In the evaluation of average density, the ratio between the mass and the corresponding volume of the test pieces tested in the evaluation of average absorption was used. The volume was calculated from the Mitutoyo 300 mm universal caliper measurements, resolution 0.05 mm, provided by the Machining Company Torneamentos Mariana LTDA, Mariana-MG.

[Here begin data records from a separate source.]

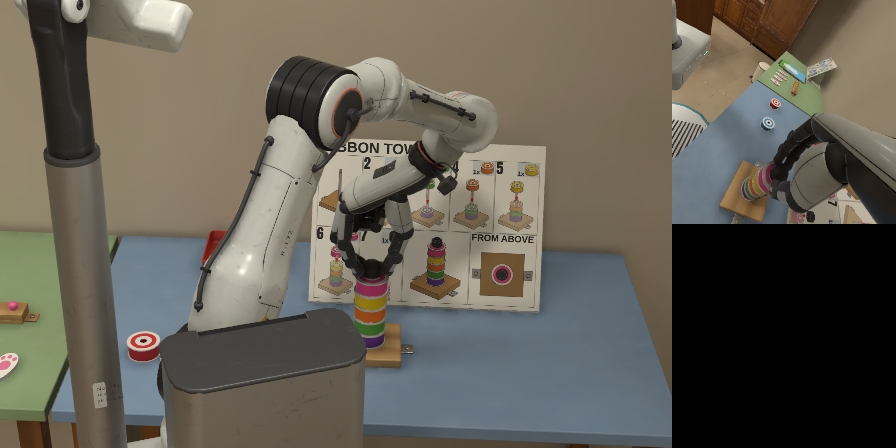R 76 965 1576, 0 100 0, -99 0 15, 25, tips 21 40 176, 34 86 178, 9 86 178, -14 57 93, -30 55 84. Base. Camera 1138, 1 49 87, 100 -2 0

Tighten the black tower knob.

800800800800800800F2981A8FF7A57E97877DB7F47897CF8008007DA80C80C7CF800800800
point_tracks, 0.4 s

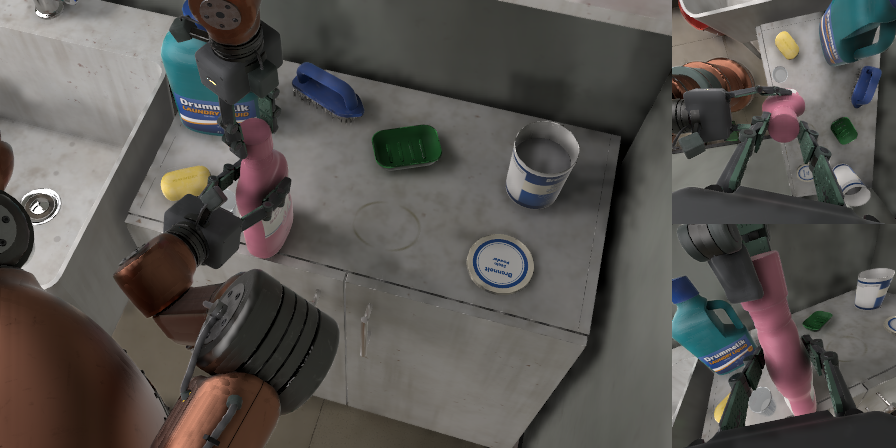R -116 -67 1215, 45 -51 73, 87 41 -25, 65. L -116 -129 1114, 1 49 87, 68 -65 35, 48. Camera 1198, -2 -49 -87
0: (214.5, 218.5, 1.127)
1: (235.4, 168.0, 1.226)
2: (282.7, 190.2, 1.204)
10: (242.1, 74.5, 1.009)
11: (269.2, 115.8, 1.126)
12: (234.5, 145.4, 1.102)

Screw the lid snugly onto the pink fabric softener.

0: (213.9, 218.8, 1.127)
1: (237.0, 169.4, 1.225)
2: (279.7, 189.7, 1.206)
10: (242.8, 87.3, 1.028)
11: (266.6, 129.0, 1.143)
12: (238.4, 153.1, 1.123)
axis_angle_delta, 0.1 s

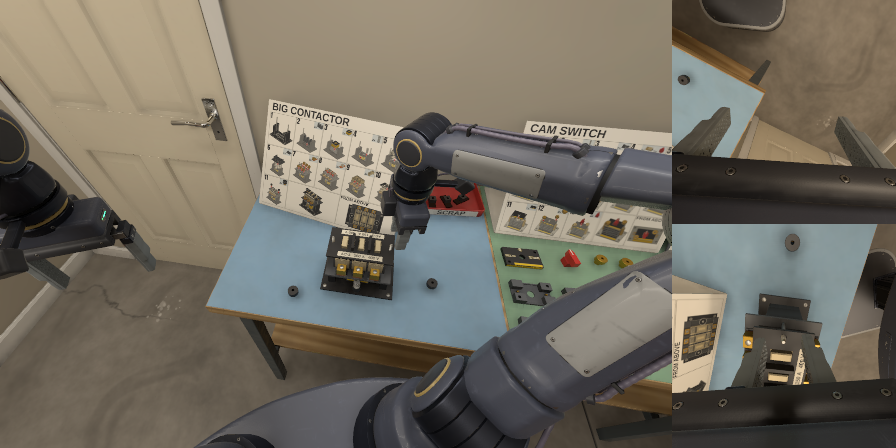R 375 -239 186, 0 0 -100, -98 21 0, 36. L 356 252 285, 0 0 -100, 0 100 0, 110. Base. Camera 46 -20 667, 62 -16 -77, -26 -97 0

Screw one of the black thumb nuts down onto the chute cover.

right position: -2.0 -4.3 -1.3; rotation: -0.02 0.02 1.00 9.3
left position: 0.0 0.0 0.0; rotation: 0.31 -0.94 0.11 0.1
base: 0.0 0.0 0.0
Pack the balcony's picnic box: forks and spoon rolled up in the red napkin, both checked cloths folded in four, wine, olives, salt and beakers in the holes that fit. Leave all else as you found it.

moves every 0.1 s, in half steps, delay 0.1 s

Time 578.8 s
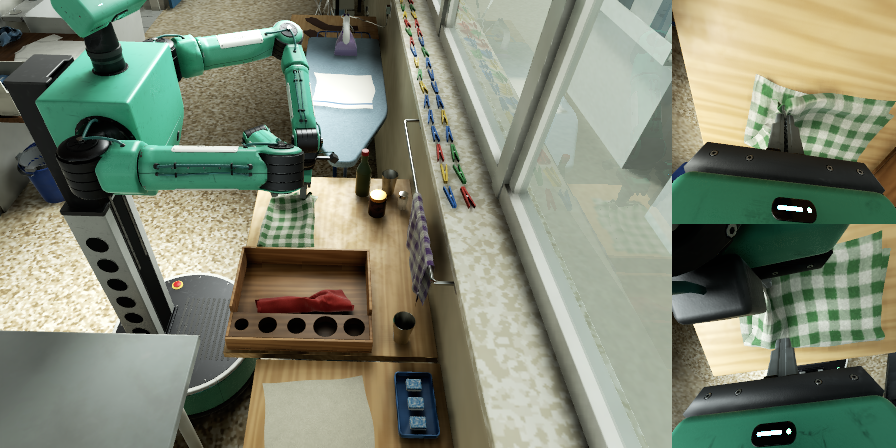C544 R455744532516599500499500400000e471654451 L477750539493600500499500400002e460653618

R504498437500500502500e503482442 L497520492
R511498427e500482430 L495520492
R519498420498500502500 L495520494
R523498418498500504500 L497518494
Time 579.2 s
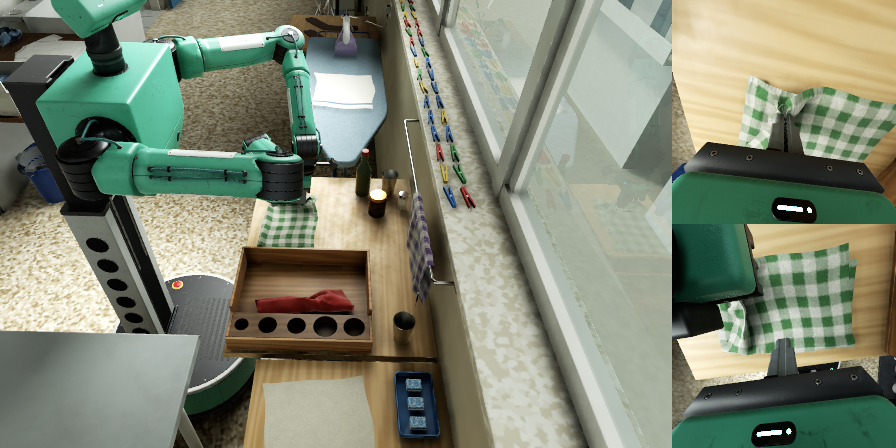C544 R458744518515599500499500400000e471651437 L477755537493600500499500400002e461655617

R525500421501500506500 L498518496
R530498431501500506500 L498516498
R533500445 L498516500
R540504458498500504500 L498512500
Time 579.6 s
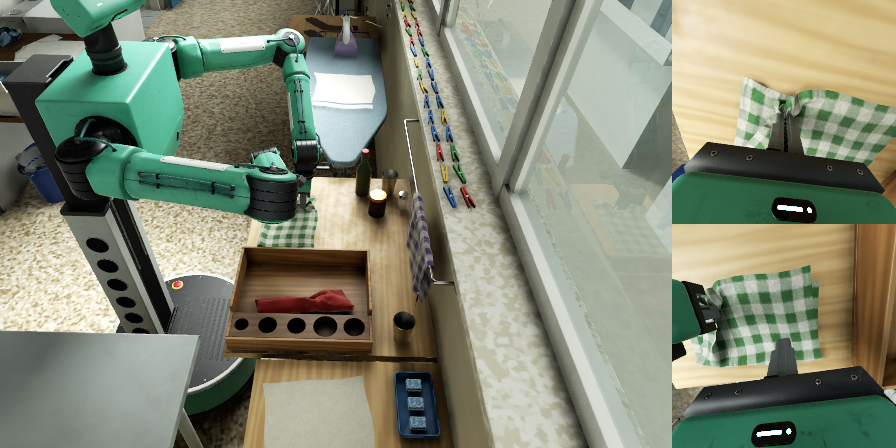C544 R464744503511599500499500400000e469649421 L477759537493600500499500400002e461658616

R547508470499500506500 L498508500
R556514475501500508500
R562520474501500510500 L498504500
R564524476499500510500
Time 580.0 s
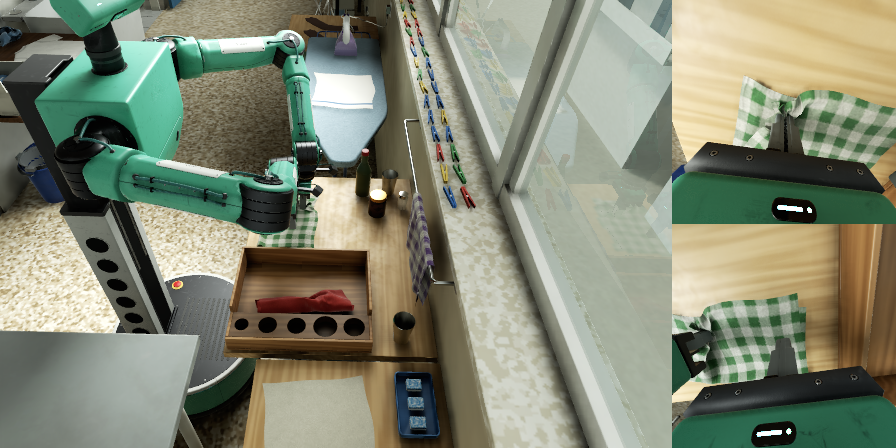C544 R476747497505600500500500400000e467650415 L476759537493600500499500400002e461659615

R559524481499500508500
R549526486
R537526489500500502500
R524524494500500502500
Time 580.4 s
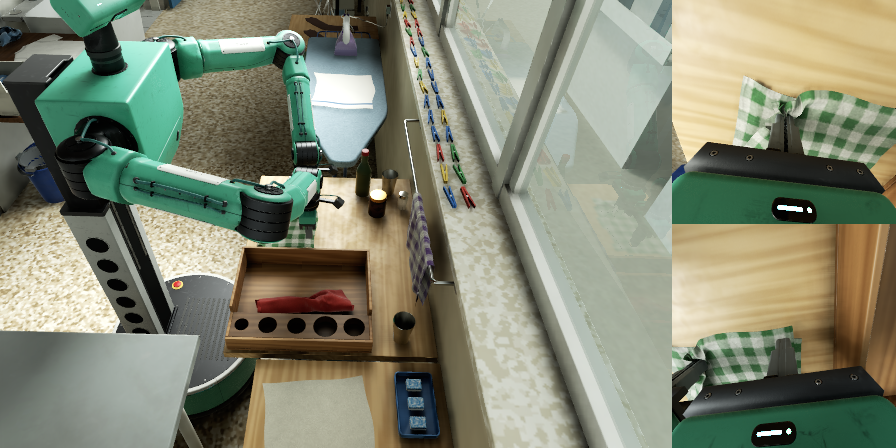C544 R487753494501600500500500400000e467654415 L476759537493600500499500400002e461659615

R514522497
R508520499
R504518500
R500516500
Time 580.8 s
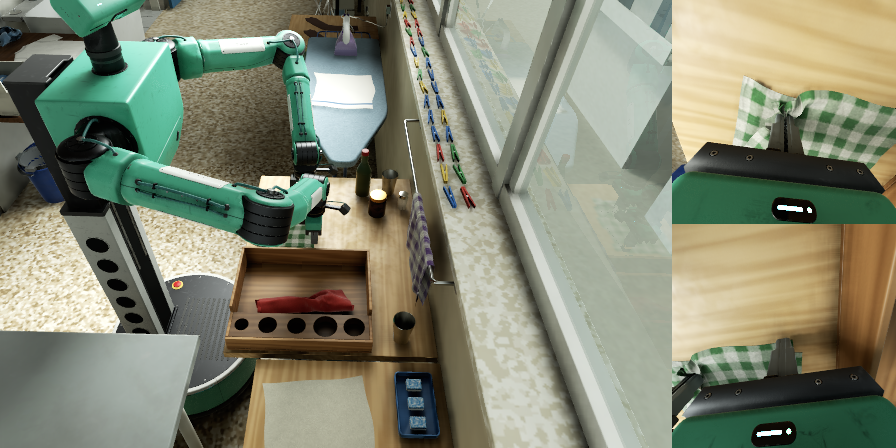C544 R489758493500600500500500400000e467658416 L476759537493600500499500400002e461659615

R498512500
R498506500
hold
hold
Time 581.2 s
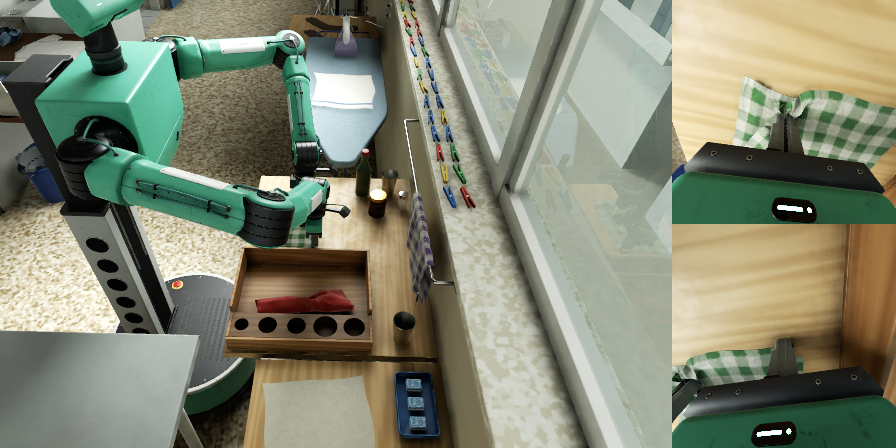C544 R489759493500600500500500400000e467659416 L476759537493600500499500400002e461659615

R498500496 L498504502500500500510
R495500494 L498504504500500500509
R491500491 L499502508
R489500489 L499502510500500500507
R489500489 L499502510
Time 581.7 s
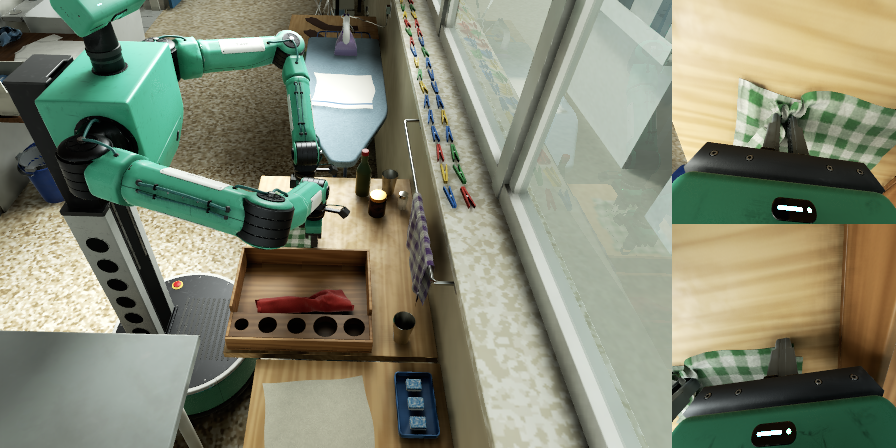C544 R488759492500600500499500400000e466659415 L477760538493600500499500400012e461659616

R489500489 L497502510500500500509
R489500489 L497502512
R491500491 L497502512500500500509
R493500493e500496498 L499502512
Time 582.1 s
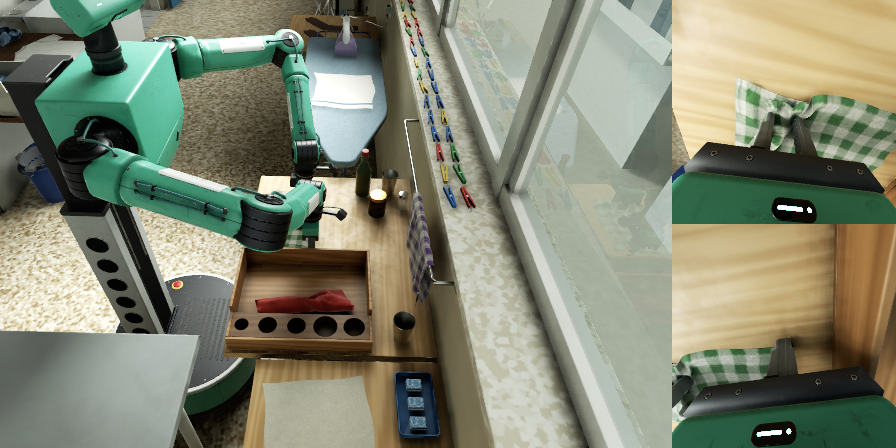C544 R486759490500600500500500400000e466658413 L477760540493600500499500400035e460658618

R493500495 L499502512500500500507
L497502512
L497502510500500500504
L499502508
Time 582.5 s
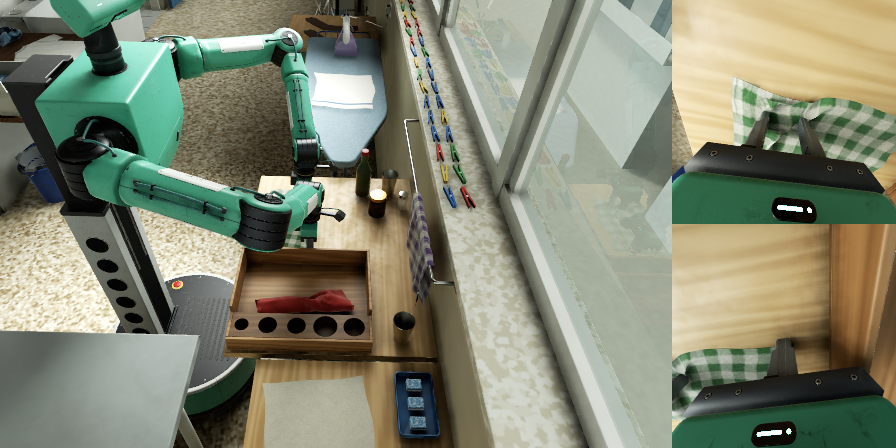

2.3.4. Evaluation of Resistance to Micro-Abrasive Wear

In the evaluation of resistance to micro-abrasive wear, two specimens were used. In each specimen, 5 tests were carried out; that is, there are 10 wear evaluation points. The tests were performed on equipment developed by the Foundry Laboratory DEMET/EM/UFOP. A Scanning Electron Microscope was used to measure the wear cap—MEV, from the manufacturer TESCAN, model VEGA 3 SEM, of the Laboratory NANOLab EM/UFOP.
Wear was assessed by rotating a sphere against a static specimen, with abrasive mud between the sphere and the specimen. The spherical cap-shaped groove has a volume calculated from the sphere’s radius and the spherical cap’s diameter. Thus, the wear coefficient can be interpreted as the volume of material worn per unit of force and per unit of sliding distance (m3/Nm) [36].
After micro-abrasive essays, a study of the wear mechanism was carried out by SEM—Scanning Electron Microscope.

2.3.5. Study of Surface Topography and Phase Contrast with SPM

For the analysis of the microform of the material structure and the combination of the compound’s different materials, an analysis of the surface topography was done using topography and phase-contrast images. An AFM—Atomic Force Microscope—was used, from the manufacturer Park Systems, model Park XE7, from the Microscopy Center of Instituto Federal de Minas Gerais—IFMG, Ouro Preto.
The mode used in this test was tapping (intermittent contact), because a soft material with energy dissipation favors the distinction between attractive and repulsive regimes for image generation.
The set of techniques allows generating images, where the channels monitored in the tapping mode were topography, error, and NCM Phase in trace and retraction (a round trip of the AFM probe in different images). In the form of peaks and valleys, dimensional information on the surface morphology and phase difference of materials are observed [37].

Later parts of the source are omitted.